Proof of Theorem oecl

Dummy variables 𝑥 𝑦 are mutually distinct and distinct from all other variables.

Step	Hyp	Ref	Expression
1		oveq2 7398	. . . . . . . 8 ⊢ (𝐵 = ∅ → (∅ ↑o 𝐵) = (∅ ↑o ∅))
2		oe0m0 8487	. . . . . . . . 9 ⊢ (∅ ↑o ∅) = 1o
3		1on 8449	. . . . . . . . 9 ⊢ 1o ∈ On
4	2, 3	eqeltri 2825	. . . . . . . 8 ⊢ (∅ ↑o ∅) ∈ On
5	1, 4	eqeltrdi 2837	. . . . . . 7 ⊢ (𝐵 = ∅ → (∅ ↑o 𝐵) ∈ On)
6	5	adantl 481	. . . . . 6 ⊢ ((𝐵 ∈ On ∧ 𝐵 = ∅) → (∅ ↑o 𝐵) ∈ On)

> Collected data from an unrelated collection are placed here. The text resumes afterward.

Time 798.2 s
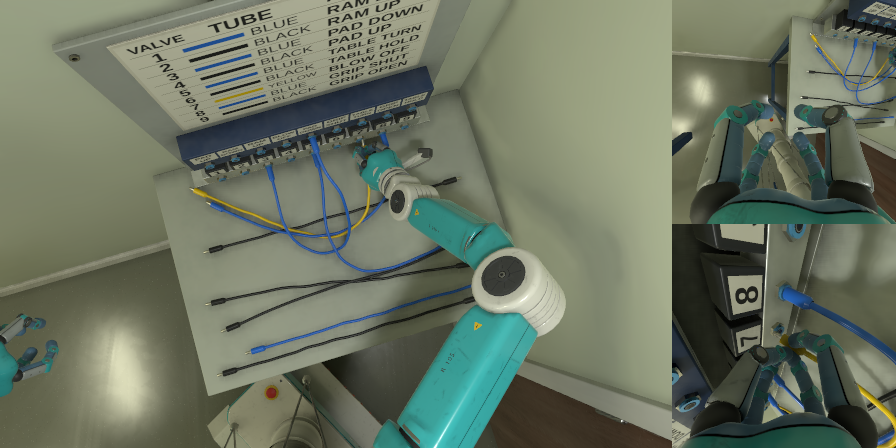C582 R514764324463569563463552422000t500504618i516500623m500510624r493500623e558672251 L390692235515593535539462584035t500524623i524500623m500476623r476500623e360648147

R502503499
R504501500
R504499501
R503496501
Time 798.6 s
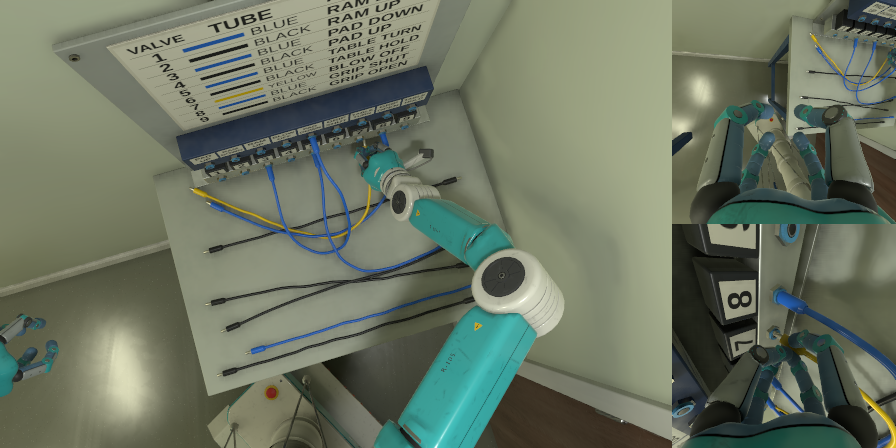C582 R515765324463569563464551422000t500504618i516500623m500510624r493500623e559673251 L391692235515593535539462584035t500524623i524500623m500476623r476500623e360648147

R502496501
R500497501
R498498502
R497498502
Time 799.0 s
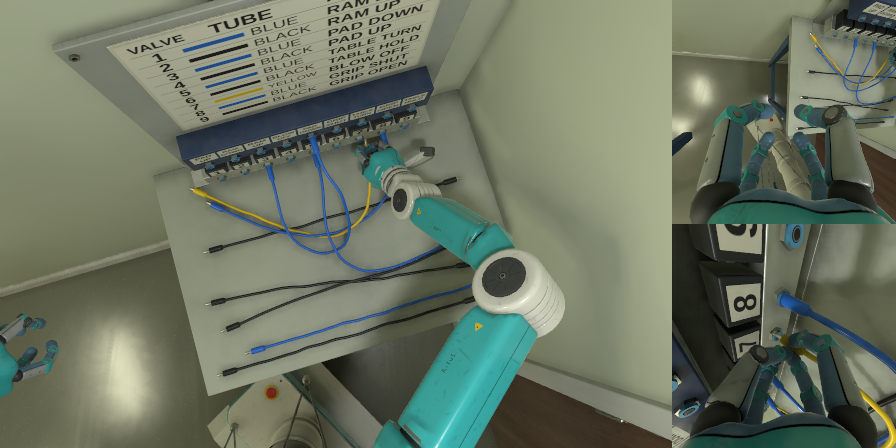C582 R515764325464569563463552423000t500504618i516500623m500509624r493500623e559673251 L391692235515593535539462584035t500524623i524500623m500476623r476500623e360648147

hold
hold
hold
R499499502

7		oe0m1 8488	. . . . . . . . 9 ⊢ (𝐵 ∈ On → (∅ ∈ 𝐵 ↔ (∅ ↑o 𝐵) = ∅))
8	7	biimpa 476	. . . . . . . 8 ⊢ ((𝐵 ∈ On ∧ ∅ ∈ 𝐵) → (∅ ↑o 𝐵) = ∅)
9		0elon 6390	. . . . . . . 8 ⊢ ∅ ∈ On
10	8, 9	eqeltrdi 2837	. . . . . . 7 ⊢ ((𝐵 ∈ On ∧ ∅ ∈ 𝐵) → (∅ ↑o 𝐵) ∈ On)
11	10	adantll 714	. . . . . 6 ⊢ (((𝐵 ∈ On ∧ 𝐵 ∈ On) ∧ ∅ ∈ 𝐵) → (∅ ↑o 𝐵) ∈ On)
12	6, 11	oe0lem 8480	. . . . 5 ⊢ ((𝐵 ∈ On ∧ 𝐵 ∈ On) → (∅ ↑o 𝐵) ∈ On)
13	12	anidms 566	. . . 4 ⊢ (𝐵 ∈ On → (∅ ↑o 𝐵) ∈ On)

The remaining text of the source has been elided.